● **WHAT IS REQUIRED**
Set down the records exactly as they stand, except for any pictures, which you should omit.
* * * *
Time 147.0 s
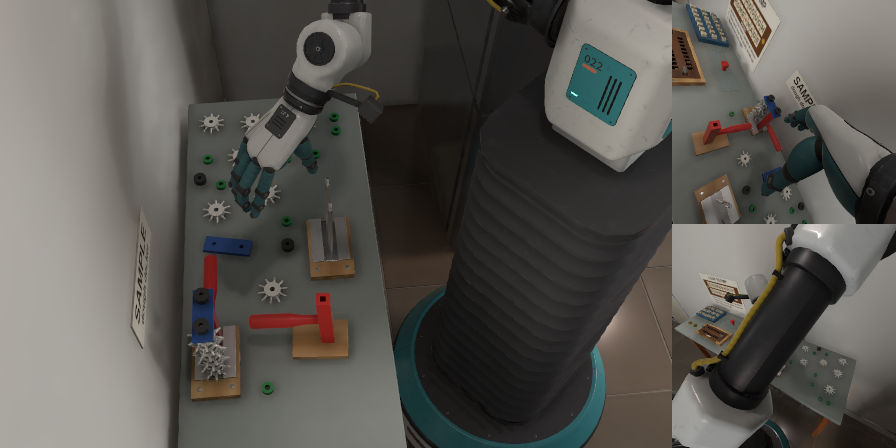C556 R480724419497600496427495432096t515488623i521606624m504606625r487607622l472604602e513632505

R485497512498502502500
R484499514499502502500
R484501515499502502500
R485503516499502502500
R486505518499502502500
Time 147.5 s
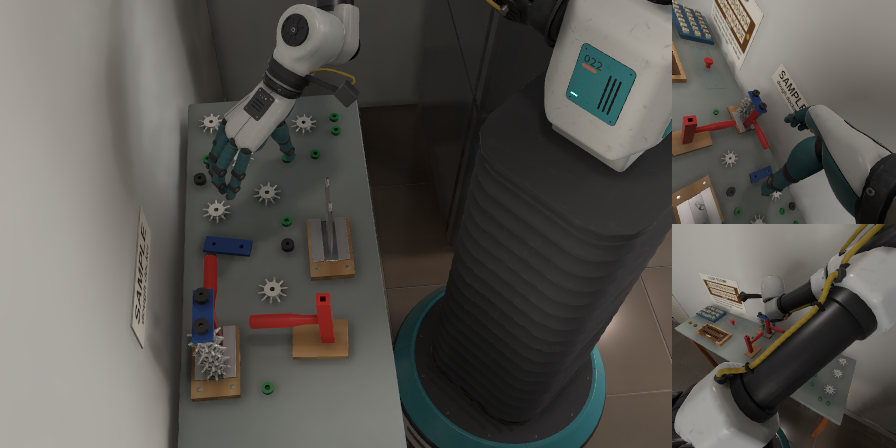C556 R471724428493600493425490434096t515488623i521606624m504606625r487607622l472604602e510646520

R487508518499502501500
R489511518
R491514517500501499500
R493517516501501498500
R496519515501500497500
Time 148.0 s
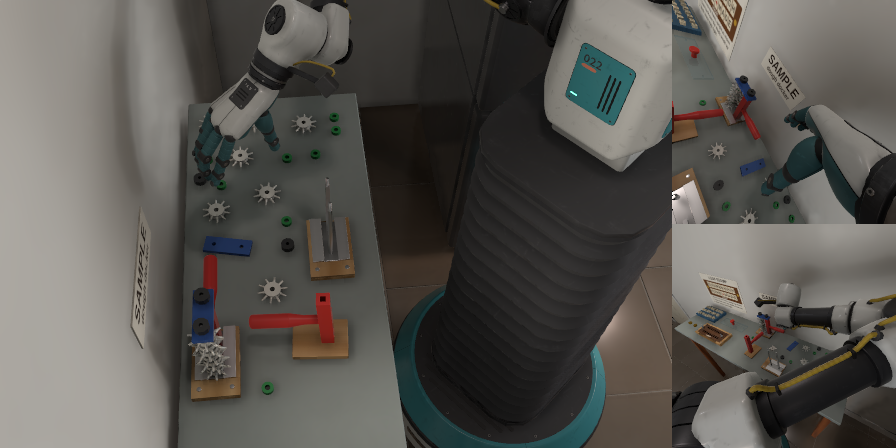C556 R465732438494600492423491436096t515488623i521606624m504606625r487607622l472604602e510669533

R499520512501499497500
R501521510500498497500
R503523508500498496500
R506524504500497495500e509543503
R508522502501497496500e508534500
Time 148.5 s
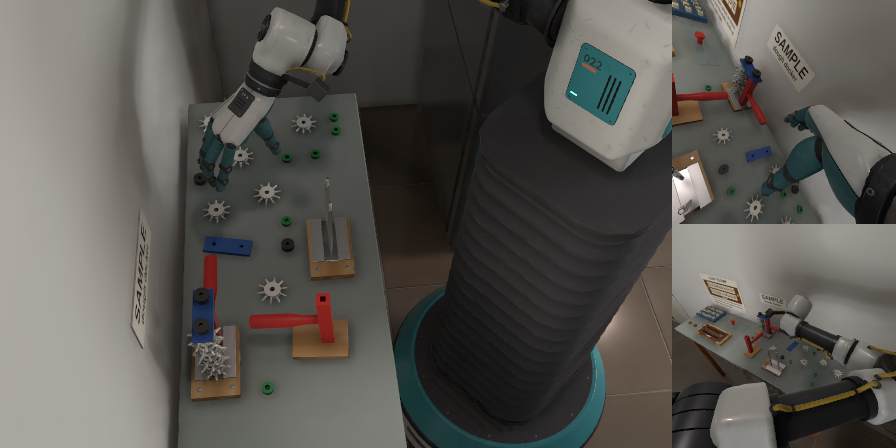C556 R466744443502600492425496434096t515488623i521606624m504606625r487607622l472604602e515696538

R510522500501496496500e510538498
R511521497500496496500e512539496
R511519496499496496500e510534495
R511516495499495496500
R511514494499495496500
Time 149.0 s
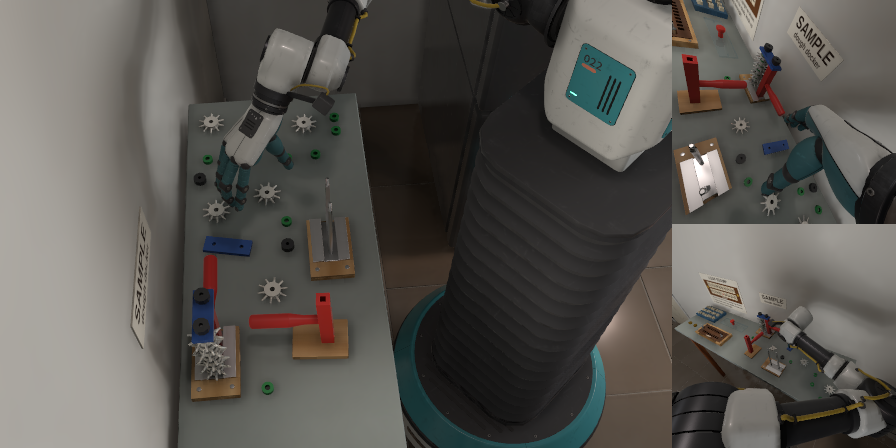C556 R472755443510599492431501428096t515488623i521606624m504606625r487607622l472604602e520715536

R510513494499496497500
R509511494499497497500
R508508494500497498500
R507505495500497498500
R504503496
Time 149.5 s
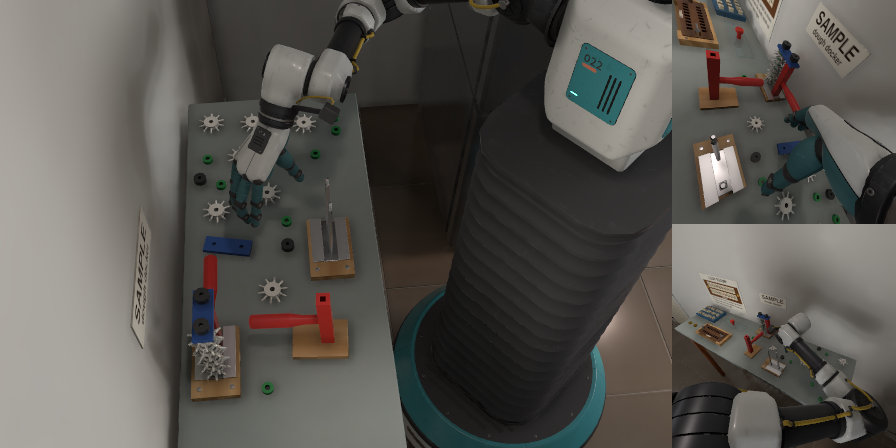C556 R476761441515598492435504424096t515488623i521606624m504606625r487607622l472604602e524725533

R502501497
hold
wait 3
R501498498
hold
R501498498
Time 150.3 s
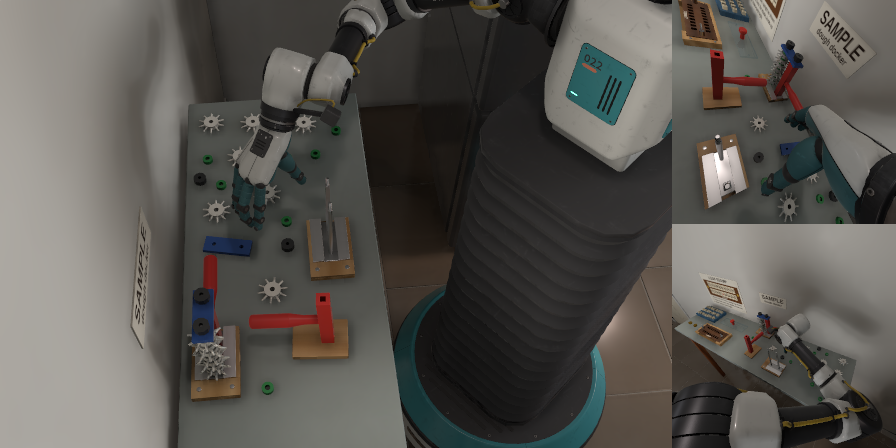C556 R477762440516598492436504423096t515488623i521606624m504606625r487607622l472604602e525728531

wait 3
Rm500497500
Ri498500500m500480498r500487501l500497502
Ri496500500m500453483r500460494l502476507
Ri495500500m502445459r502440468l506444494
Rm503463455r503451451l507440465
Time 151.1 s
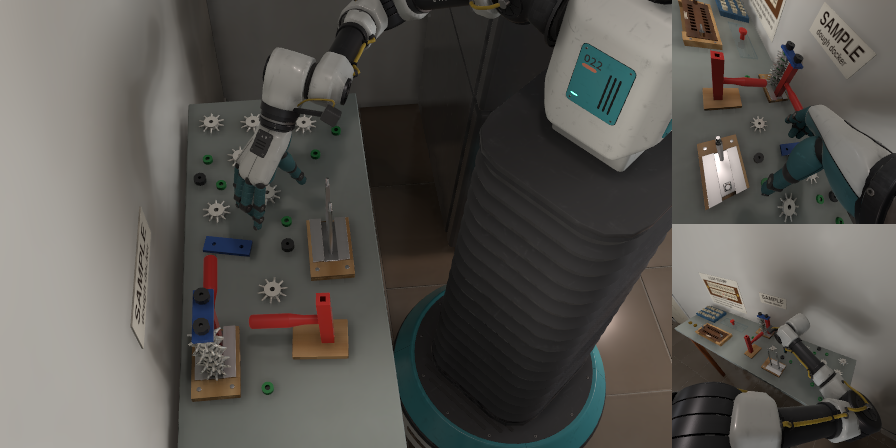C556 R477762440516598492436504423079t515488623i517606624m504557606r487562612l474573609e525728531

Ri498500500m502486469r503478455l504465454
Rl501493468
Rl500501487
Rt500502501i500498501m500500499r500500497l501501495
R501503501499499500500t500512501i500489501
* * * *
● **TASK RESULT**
Time 147.0 s
C556 R480724419497600496427495432096t515488623i521606624m504606625r487607622l472604602e513632505

R485497512498502502500
R484499514499502502500
R484501515499502502500
R485503516499502502500
R486505518499502502500
Time 147.5 s
C556 R471724428493600493425490434096t515488623i521606624m504606625r487607622l472604602e510646520

R487508518499502501500
R489511518
R491514517500501499500
R493517516501501498500
R496519515501500497500
Time 148.0 s
C556 R465732438494600492423491436096t515488623i521606624m504606625r487607622l472604602e510669533

R499520512501499497500
R501521510500498497500
R503523508500498496500
R506524504500497495500e509543503
R508522502501497496500e508534500
Time 148.5 s
C556 R466744443502600492425496434096t515488623i521606624m504606625r487607622l472604602e515696538

R510522500501496496500e510538498
R511521497500496496500e512539496
R511519496499496496500e510534495
R511516495499495496500
R511514494499495496500
Time 149.0 s
C556 R472755443510599492431501428096t515488623i521606624m504606625r487607622l472604602e520715536

R510513494499496497500
R509511494499497497500
R508508494500497498500
R507505495500497498500
R504503496
Time 149.5 s
C556 R476761441515598492435504424096t515488623i521606624m504606625r487607622l472604602e524725533

R502501497
hold
wait 3
R501498498
hold
R501498498
Time 150.3 s
C556 R477762440516598492436504423096t515488623i521606624m504606625r487607622l472604602e525728531

wait 3
Rm500497500
Ri498500500m500480498r500487501l500497502
Ri496500500m500453483r500460494l502476507
Ri495500500m502445459r502440468l506444494
Rm503463455r503451451l507440465
Time 151.1 s
C556 R477762440516598492436504423079t515488623i517606624m504557606r487562612l474573609e525728531

Ri498500500m502486469r503478455l504465454
Rl501493468
Rl500501487
Rt500502501i500498501m500500499r500500497l501501495
R501503501499499500500t500512501i500489501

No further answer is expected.